Not only did he win all of those awards this season, but he has made it easier to win it in the future. In a quarterback-driven league, it was important to have a historic season and make it known that he is the best running back in football.
Minnesota needs to add weapons around him to make his job easier. Teams will continue to stack the box, and he will need to be able to break multiple tackles.
Peterson can now work his way toward being the best running back in the history of football. He currently ranks 33rd all time in rushing yards, according to pro-football-reference.com. Another few good years, and Peterson will find himself near the top of the list.
At 8,849 career rushing yards, he is second behind Steven Jackson among active players. He sits just under 10,000 yards behind Emmitt Smith for No. 1 all time.

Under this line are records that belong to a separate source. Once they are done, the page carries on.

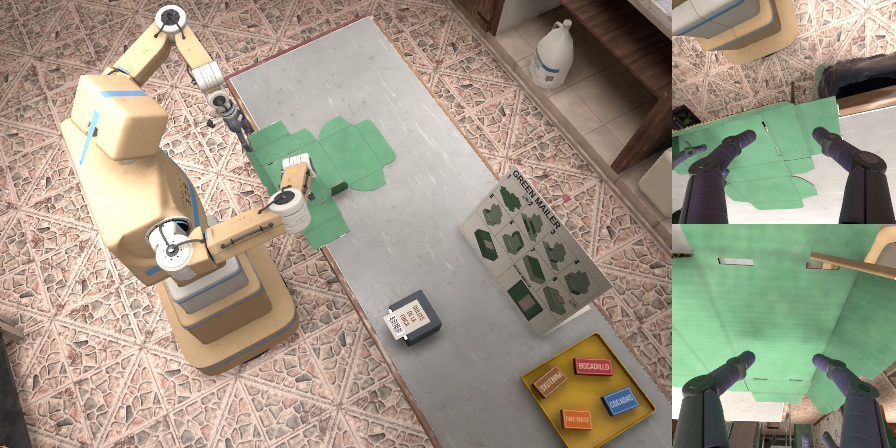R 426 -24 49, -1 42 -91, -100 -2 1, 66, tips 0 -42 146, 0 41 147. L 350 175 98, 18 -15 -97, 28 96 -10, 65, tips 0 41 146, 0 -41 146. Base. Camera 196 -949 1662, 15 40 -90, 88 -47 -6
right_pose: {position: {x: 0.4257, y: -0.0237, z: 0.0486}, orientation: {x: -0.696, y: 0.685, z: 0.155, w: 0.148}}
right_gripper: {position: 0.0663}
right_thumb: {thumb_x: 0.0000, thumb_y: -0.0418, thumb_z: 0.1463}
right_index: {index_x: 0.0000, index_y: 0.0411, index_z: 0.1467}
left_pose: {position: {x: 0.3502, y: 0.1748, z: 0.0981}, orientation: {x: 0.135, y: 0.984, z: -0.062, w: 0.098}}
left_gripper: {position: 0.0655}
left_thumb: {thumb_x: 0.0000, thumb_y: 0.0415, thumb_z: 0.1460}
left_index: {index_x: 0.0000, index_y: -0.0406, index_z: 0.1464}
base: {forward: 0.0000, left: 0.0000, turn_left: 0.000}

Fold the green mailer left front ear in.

The 27-year-old is in the prime of his career. He has overcome a serious injury and carried a team into the postseason.
Now that he has won the league's most coveted award, he can work on putting together the best stretch of seasons ever. To come so close to the record and fall just short should only serve as motivation for AP for the rest of his career.
The league continues to progress into a passing league, but Peterson is doing his part to show that running the ball still wins games.
For his career, he averages nearly 100 yards per game. He easily topped that mark last season and will continue to challenge rushing records.
Peterson will add on to his five Pro Bowl appearances and put himself among the best ever to play the game.